Charlie grunts before looking at me and I see the fear in his eyes. “Are you asking me or telling me?”
I let my legs slide down and stand. “Neither,” I say. “I want us to talk about it. I won't lie, one part of me really wants to do this, but that part of me only exists because of you, Charlie. ”
He gnaws on his cheek, baffled.
“Before you, the idea of going to a foreign country alone would scare the shit out of me. You've made me stronger. Helped me see that real life is worth living.” I touch his arm. “But the other part of me... is terrified of leaving you.”
“I don't know what you expect me to say.” He falls cold. “Assure you I won't cheat? You know I wouldn't.”
“No.” I roll my eyes, knowing he's just scared. “I just need my best friend right now,” I say. “To talk this out with me. I could be halfway across the world truly helping other people, making them happy or giving them hope but being here at home with you makes me happy.”
“Helping people makes you happy too, Banks,” he utters.
I nod. “Yes, it does but not as happy as us makes me. I don't know that I want to live two years of my life without you.”
His chest rises and falls as he finally reaches for me, pulling me into his arms.
“It's your choice to make,” he breathes into my hair. “Whatever it is, I'm going to be right here waiting.”

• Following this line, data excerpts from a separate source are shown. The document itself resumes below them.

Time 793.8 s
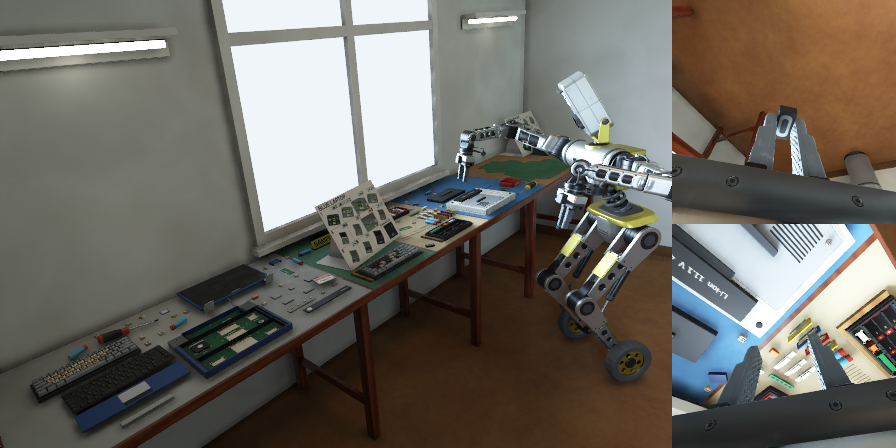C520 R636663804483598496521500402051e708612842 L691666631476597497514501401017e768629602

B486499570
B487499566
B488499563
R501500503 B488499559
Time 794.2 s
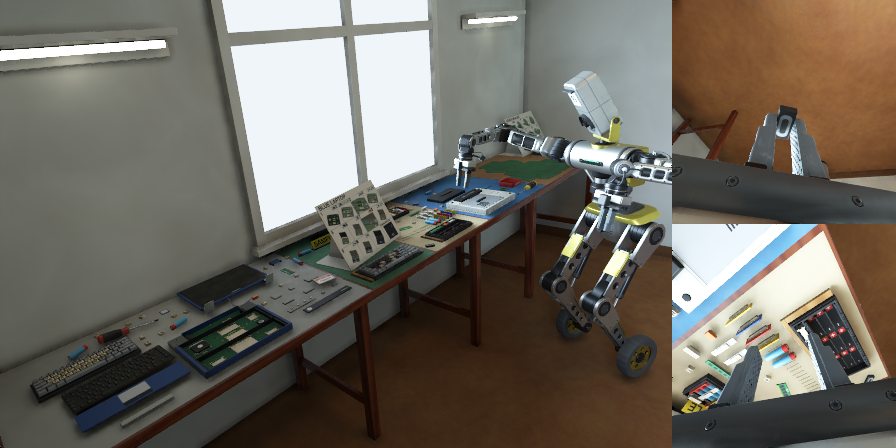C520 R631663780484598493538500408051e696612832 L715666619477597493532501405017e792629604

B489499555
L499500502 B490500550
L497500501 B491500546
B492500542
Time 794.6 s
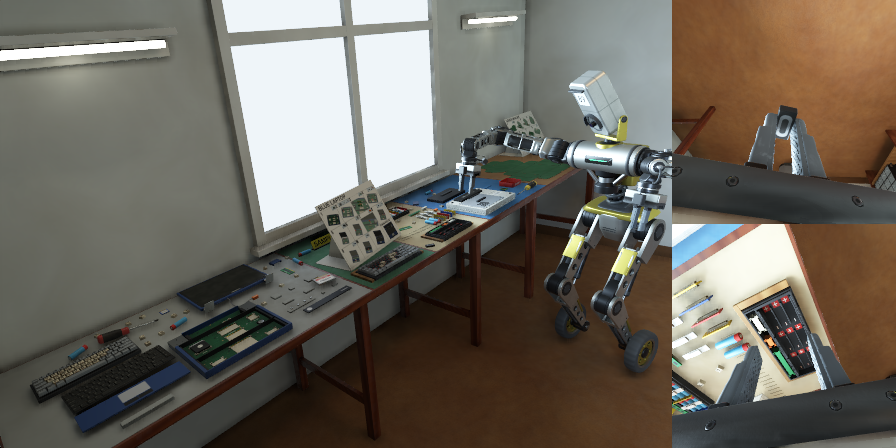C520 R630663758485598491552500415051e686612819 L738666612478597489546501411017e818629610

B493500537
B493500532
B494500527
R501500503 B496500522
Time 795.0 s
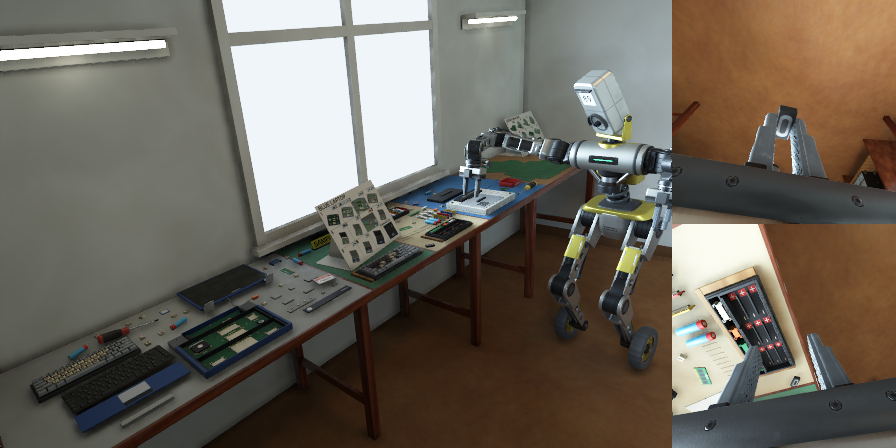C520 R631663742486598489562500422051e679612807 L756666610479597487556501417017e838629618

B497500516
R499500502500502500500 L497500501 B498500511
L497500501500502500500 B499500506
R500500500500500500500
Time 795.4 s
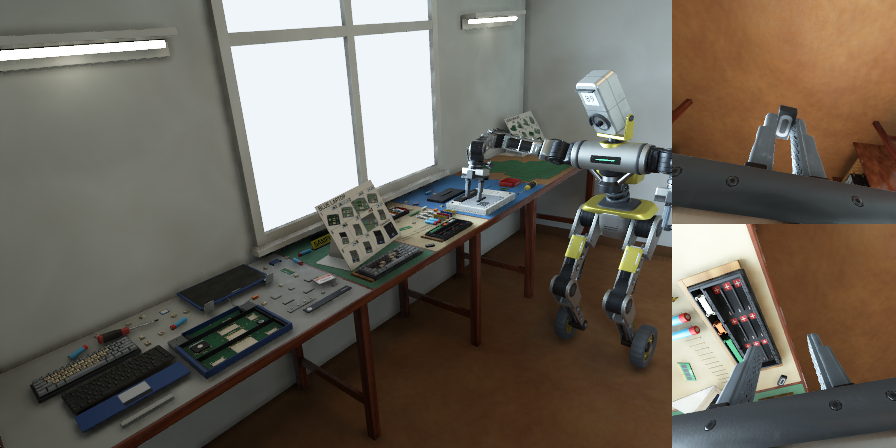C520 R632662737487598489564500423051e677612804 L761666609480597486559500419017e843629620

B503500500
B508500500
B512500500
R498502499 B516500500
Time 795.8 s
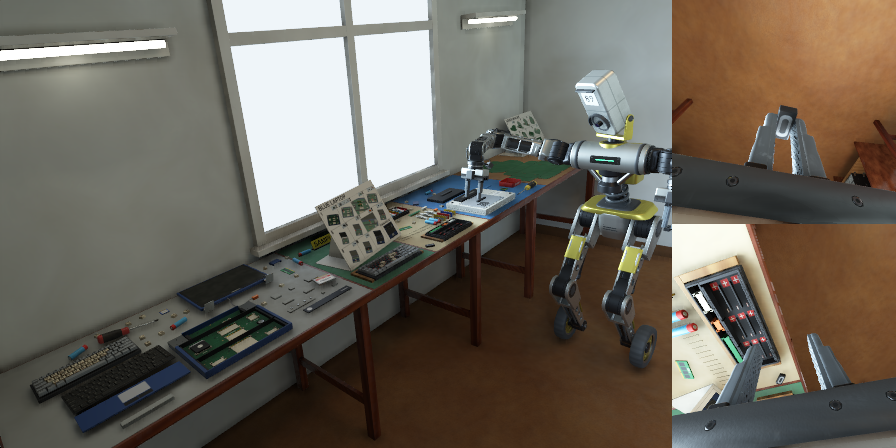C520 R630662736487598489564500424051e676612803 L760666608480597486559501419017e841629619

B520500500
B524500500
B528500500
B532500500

His arms squeeze around me.
“I never want to be the reason you don't go after your dreams.” He presses his cheek against the top of my head. “As hard as it would be for me, I'll wait for you, Banks. I'd wait my entire life if that's what it took.”

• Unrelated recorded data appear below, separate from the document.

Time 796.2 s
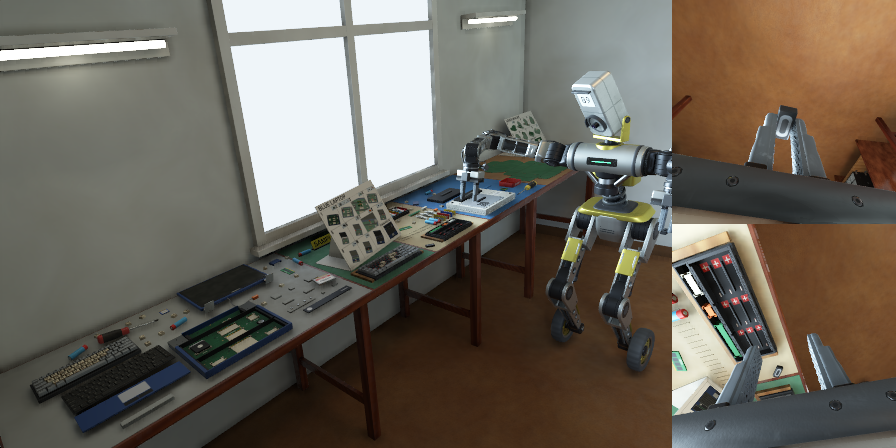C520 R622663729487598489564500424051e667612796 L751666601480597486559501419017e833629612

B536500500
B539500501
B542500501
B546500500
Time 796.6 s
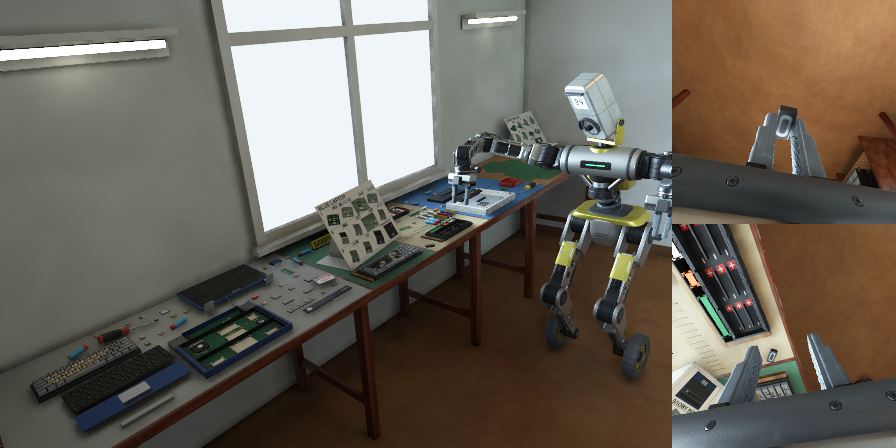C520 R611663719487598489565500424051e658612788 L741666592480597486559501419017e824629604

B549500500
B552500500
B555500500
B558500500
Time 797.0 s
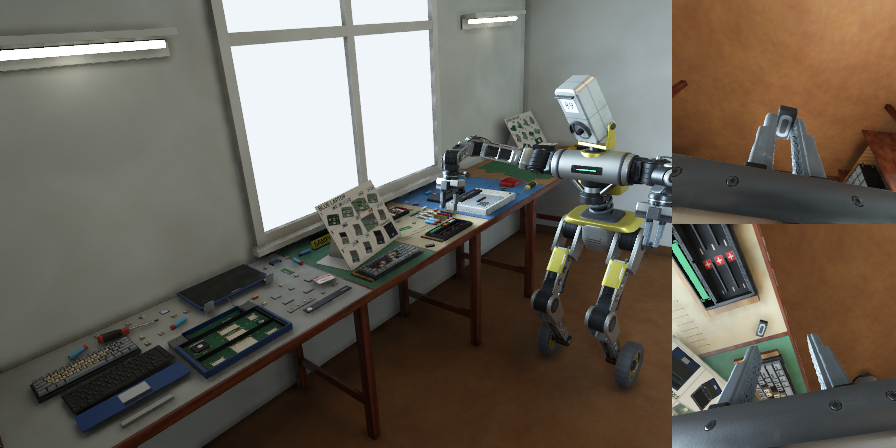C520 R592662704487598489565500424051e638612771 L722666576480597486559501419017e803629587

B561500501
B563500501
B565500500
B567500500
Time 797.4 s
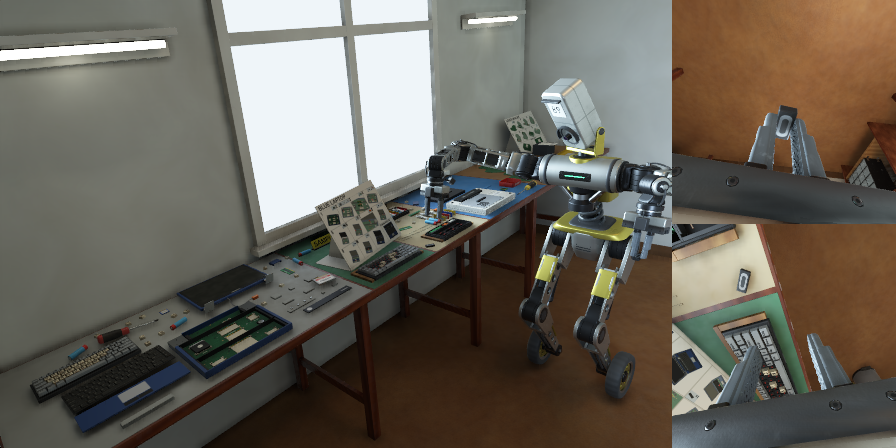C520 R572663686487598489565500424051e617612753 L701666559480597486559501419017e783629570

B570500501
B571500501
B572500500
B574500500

I shut my eyes, inhaling him.
Would this job be worth putting us both through that?
He says something just then under his breath.
“Koinoyokan?” I repeat. “Koi no yokan?”
“You know what that means?” he asks.
“It's Japanese? ”
He nods. “It's the sense of meeting someone you'll fall in love with. A premonition of love. The feeling of falling in love,” he explains. “I've had that feeling since I met you when we were kids. I have it now and I'll still have it in two years from now and a hundred after that.”

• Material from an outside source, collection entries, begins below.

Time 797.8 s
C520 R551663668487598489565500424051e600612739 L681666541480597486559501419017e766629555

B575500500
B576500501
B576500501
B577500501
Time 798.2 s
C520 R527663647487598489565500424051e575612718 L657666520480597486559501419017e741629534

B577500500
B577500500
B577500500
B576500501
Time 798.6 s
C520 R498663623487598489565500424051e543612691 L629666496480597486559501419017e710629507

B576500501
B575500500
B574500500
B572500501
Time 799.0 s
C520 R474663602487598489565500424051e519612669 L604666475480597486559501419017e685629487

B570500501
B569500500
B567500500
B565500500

Those tears I kept at bay rushed out like waves.
He takes my face in his hands, brushing the tears away the moment they fall. “I'm sorry my initial reaction was cold,” he murmurs. “I want you to follow your dreams, Banks. I want you to have everything you've ever wanted. I don't care if it kills me, I'm not going anywhere.”
“I want you, Charlie,” I sob, taking his mouth with mine.
This is home.
This is contentment.
Him and I under the stars.
How could I ever need anything more than this?
“I don't want to spend two years without you,” I cry. “Maybe if the contract was shorter—”
“This can't be about me.” He opens his eyes. “It's about you.”
I nod. “I know... but don't you get it, Charlie Barnes?” I tearfully grin. “I can help people right here and that's good enough for me.”
And it is.
I decided in that moment it's enough.
It would always be enough if I got Charlie.
Always.
“How can I fill someone else's cup when mine’s empty?” I murmur. “You fill my cups, Charlie. I'm so freaking in love with you, leaving you would gut me. Just the idea of it. I had to bring it up,” I declare. “I had to talk it out. Give it a fair shot because I owed myself that much. To see if my free will mattered but the truth is, I want to see the world with you . I want you right by my side. I want—”
His hand behind my head thrusts me forward as his tongue slips between my lips. He kisses me like he's begging me to stay as if my choice wasn't already made. This love is once in a lifetime, and maybe I'm a fool, but no job could ever fulfill me like this.
In my depths, I'm a romantic who needs love.
In all capacities.
I need him.
I need him like the blood in my veins.
I used to be idiotic enough to think that I could part with him, but I cannot.